Supremes slap down Biden’s eviction moratorium

Plan to take properties from owners to give to nonpaying renters ‘strains credulity’

The Supreme Court late Thursday slapped down the Biden administration’s pandemic eviction moratorium by saying it “strains credulity” to think the law grants it that power.

The 6-3 decision said the administrative decision can no longer be enforced.

Since March 2020, it had banned landlords – who still were on the hook for mortgages, repairs, utilities and more – from evicting tenants who refused to pay rent.

The court said Congress would have to authorize such a move.

The justices said, “It would be one thing if Congress had specifically authorized the action that the CDC has taken. But that has not happened. Instead, the CDC has imposed a nationwide moratorium on evictions in reliance on a decades-old statute that authorizes it to implement measures like fumigation and pest extermination.”

The judges found, “It strains credulity to believe that this statute grants the CDC the sweeping authority that it asserts.”

A Census Bureau estimate suggested more than seven million U.S. households are behind on rent and half that number say they could be evicted in coming weeks, despite federal COVID-19 legislation that created assistance for renters.
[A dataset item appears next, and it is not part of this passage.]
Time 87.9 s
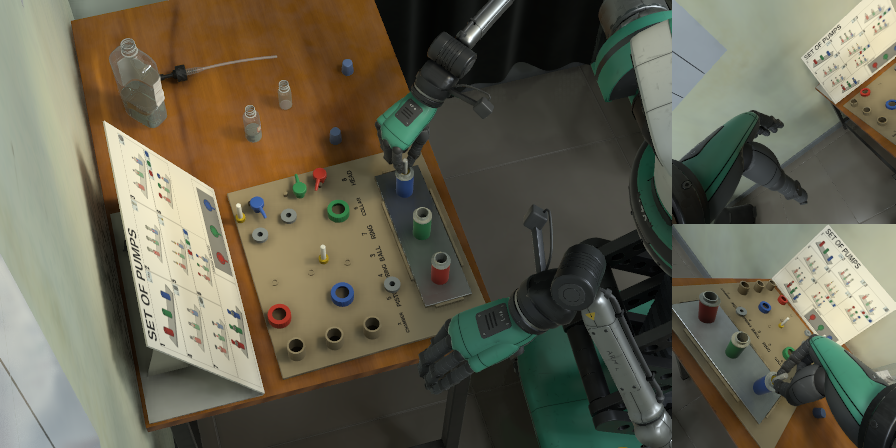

The moratorium had been scheduled to come to a conclusion weeks ago, but the Biden administration pursued its renewal when Democrats on Congress demanded that action.

Previously, the court found the action likely unconstitutional, but a vote from Brett Kavanaugh allowed it continue – but only until the scheduled end, which at that time was a few days away.

White House spokeswoman Jen Psaki said the administration was disappointed.

The challenge to the draconian requirements from Biden had been brought by chapters of the National Association of Realtors from several states.

Even Biden earlier conceded the action really wasn’t legal, but he said he hoped to push a lot of money into the system before the courts ordered him to stop.

“I can’t guarantee you the court won’t rule that we don’t have that authority, but at least we’ll have the ability to — if we have to appeal — to keep this going for a month, at least,” Biden said back then.

Patrick Newton, of the NAR, told the Daily Caller News Foundation, “This decision is the correct one, from both a legal standpoint and a matter of fairness. It brings to an end an unlawful policy that places financial hardship solely on the shoulders of mom-and-pop housing providers, who provide nearly half of all rental housing in America, and it restores property rights in America.”

The Treasury Department, the same day, confessed that 89% of the $46.6 billion given by Congress to help low-income renters hasn’t been distributed.

The court’s ruling came late Thursday in an unsigned opinion that the CDC lacks the authority to do what Biden wanted.

Justice Stephen Breyer, writing for the dissenting three, claimed, “The public interest strongly favors respecting the CDC’s judgment at this moment.”

It was just the latest in a series of high court defeats for Biden. The most recent had come just days earlier, when it ruled Biden’s attempt to cancel President Trump’s “Remain in Mexico” immigrant policy was improper.

Critics of the eviction moratorium charged that Biden essentially was confiscating, without compensation, owners’ housing units and turning them over to non-paying renters.

It was the chief of the Centers for Disease Control, Rochelle Walensky, a Biden appointee, who had ordered that no eviction could happen for months more. The previous order, which was ruled unconstitutional by the Supreme Court but not struck down because it was expiring, already had threatened property owners who tried to collect rent with jail.

The Biden administration has set up criminal penalties for property owners of $100,000 in fines and a year in jail for an eviction. Landlords, however, still must pay the upkeep, repairs and utilities on the housing units, as well as any mortgages that they still carry.